Judges: Before RYMER and WARDLAW, Circuit Judges, and REED, Senior District Judge.
Reporter: West's Federal Appendix
Volume: 158
Pages: 905–906

Head Matter:
Ricardo ALUMA-LOPEZ, Petitioner, v. Alberto R. GONZALES, Attorney General, Respondent.
No. 03-74243. Agency No. [ AXX-XXX-XXX ].
United States Court of Appeals, Ninth Circuit.
Argued and Submitted Dec. 6, 2005.
Decided Dec. 16, 2005.
Manuel F. Rios, III, Esq., Rios Cantor, PS, Seattle, WA, for Petitioner.
Regional Counsel, Western Region Immigration & Naturalization Service, Laguna Niguel, CA, Ronald E. Lefevre, Chief Legal Officer, Office of the District Counsel Department of Homeland Security, San Francisco, CA, Allen W. Hausman, Attorney, Papú Sandhu, Esq., U.S. Department of Justice Civil Div./Office of Immigration Lit., Washington, DC, for Respondent.
Before RYMER and WARDLAW, Circuit Judges, and REED, Senior District Judge.
The Honorable Edward C. Reed, Jr., Senior United States District Judge for the District of Nevada, sitting by designation.

Opinion:
MEMORANDUM
Ricardo Aluma-Lopez, a native and citizen of Colombia, petitions for review of the Board of Immigration Appeals' denial of his application for asylum and withholding of removal.
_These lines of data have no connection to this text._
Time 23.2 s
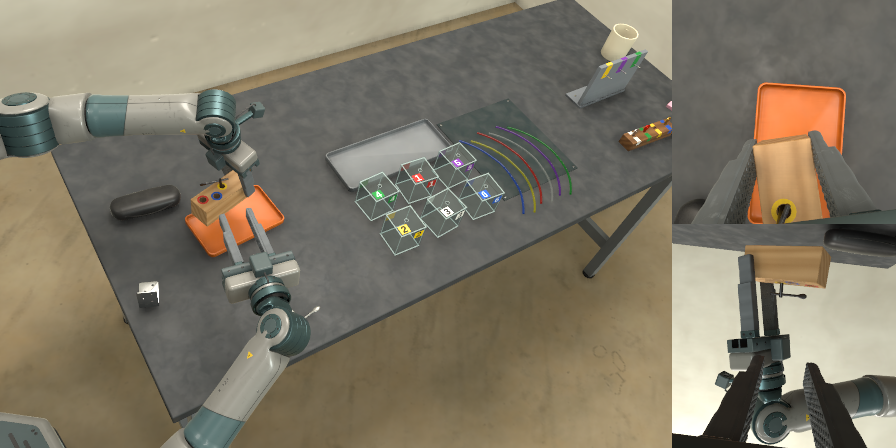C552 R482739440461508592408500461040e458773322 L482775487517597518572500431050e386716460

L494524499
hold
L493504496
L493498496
We remand to the BIA.
Aluma's asylum application was filed after the one-year deadline imposed by 8 U.S.C. § 1158(a)(2)(B). However, it is not clear that either the IJ or the BIA made a finding on timeliness, and the government does not press the timeliness issue. Given this, we assume that the BIA decision was based on the merits, which is a reviewable ground. See Lanza v. Ashcroft, 389 F.3d 917, 924 (9th Cir.2004).
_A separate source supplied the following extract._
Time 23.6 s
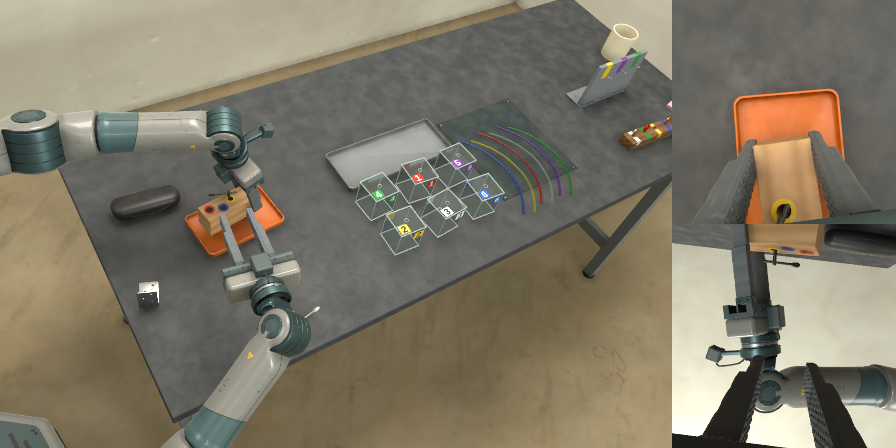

Neither the IJ nor the BIA addressed whether Aluma, a drug informant for the United States government against a Colombian drug cartel, would suffer persecution on account of an imputed political opinion. The intersection of the United States's policy toward Colombian drug dealing and imputed political opinions is an unsettled area of immigration law. Thus, we see benefit in having the BIA address in the first instance whether persecution of an informant in this context is on account of an imputed political opinion for purposes of 8 U.S.C. § 1101(a)(42)(A).
REMANDED.
This disposition is not appropriate for publication and may not be cited to or by the courts of this circuit except as provided by 9th Cir. R. 36-3.